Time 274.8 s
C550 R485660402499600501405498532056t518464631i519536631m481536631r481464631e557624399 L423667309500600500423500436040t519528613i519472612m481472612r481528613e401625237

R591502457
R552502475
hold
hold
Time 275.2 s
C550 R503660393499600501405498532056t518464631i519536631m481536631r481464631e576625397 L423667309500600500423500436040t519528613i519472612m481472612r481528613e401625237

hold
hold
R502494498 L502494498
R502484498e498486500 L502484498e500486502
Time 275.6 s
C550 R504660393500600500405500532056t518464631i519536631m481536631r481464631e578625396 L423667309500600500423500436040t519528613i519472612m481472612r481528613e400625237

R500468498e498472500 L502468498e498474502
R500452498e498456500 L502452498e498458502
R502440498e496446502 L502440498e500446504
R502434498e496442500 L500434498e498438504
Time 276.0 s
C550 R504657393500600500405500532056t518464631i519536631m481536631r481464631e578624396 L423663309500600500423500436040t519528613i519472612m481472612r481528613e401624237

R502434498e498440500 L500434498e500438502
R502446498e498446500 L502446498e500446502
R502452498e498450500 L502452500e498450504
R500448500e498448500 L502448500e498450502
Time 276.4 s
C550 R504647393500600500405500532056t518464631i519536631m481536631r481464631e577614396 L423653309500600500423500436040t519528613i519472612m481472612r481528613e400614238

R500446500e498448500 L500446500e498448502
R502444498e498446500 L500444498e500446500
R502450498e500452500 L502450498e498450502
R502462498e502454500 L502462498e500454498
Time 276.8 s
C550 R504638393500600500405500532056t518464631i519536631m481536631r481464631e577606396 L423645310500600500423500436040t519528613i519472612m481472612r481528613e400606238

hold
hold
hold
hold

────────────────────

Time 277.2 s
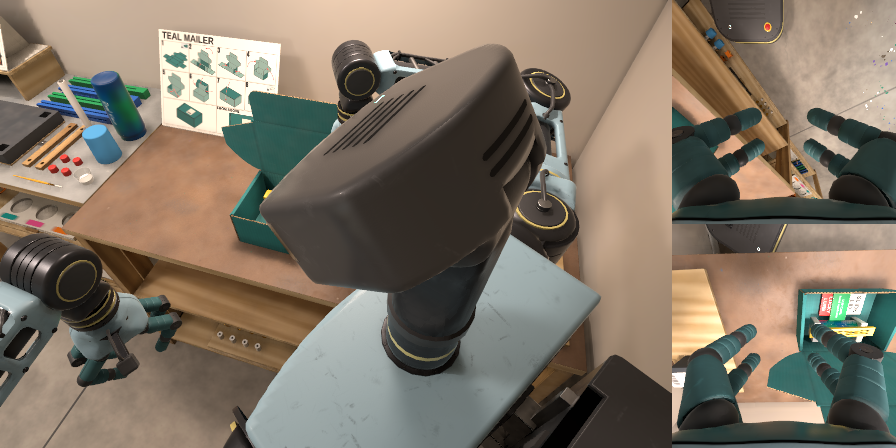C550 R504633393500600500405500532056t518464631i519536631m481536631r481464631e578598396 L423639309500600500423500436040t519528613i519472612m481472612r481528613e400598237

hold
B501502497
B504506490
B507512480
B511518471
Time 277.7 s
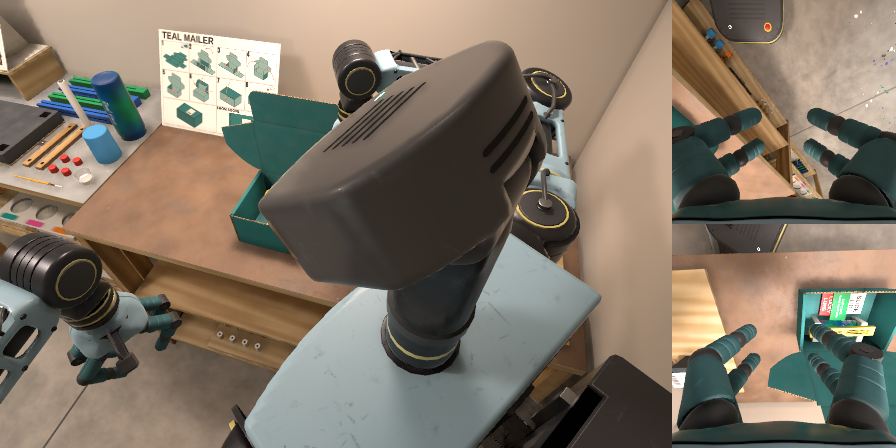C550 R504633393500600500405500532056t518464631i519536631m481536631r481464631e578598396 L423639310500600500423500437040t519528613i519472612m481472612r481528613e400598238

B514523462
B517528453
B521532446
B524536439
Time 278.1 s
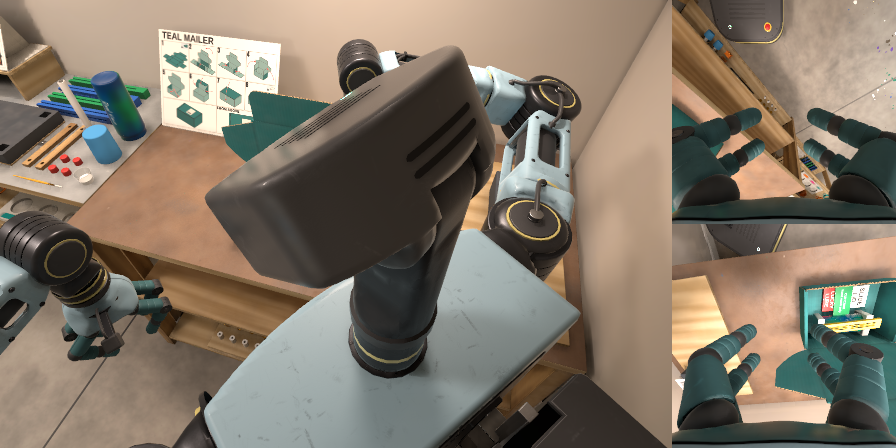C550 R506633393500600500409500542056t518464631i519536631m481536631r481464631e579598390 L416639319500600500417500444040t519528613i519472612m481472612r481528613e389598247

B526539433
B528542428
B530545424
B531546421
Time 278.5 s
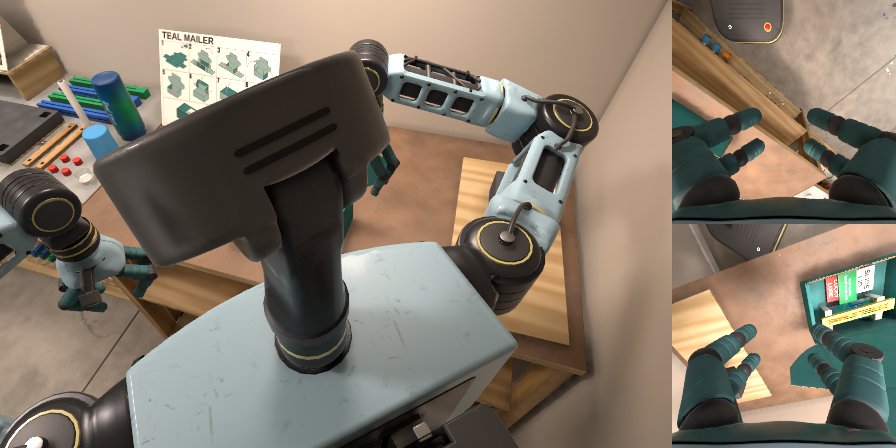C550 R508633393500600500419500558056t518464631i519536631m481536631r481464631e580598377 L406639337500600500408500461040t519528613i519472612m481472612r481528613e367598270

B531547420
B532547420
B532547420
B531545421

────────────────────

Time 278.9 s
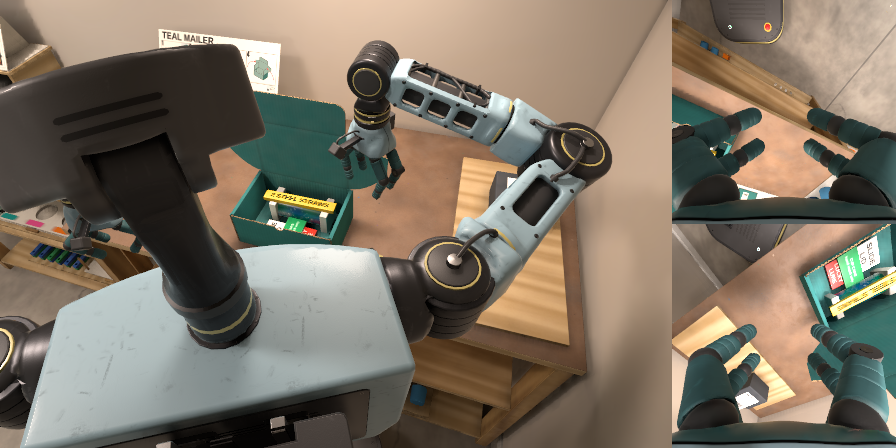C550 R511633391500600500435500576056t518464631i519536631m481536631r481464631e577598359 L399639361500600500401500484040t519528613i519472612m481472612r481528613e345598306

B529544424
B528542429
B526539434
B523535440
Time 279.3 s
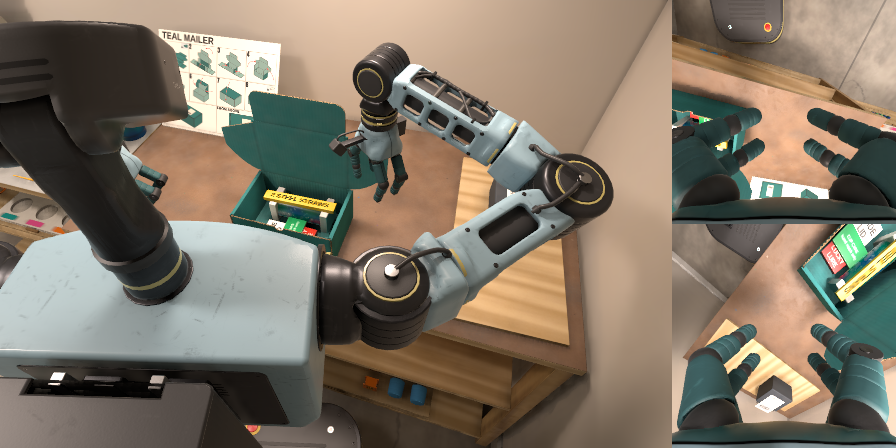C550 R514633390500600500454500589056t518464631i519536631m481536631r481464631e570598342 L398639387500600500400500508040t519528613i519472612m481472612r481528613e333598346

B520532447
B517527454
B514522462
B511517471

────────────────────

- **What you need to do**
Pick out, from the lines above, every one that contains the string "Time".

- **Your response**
Time 274.8 s
Time 275.2 s
Time 275.6 s
Time 276.0 s
Time 276.4 s
Time 276.8 s
Time 277.2 s
Time 277.7 s
Time 278.1 s
Time 278.5 s
Time 278.9 s
Time 279.3 s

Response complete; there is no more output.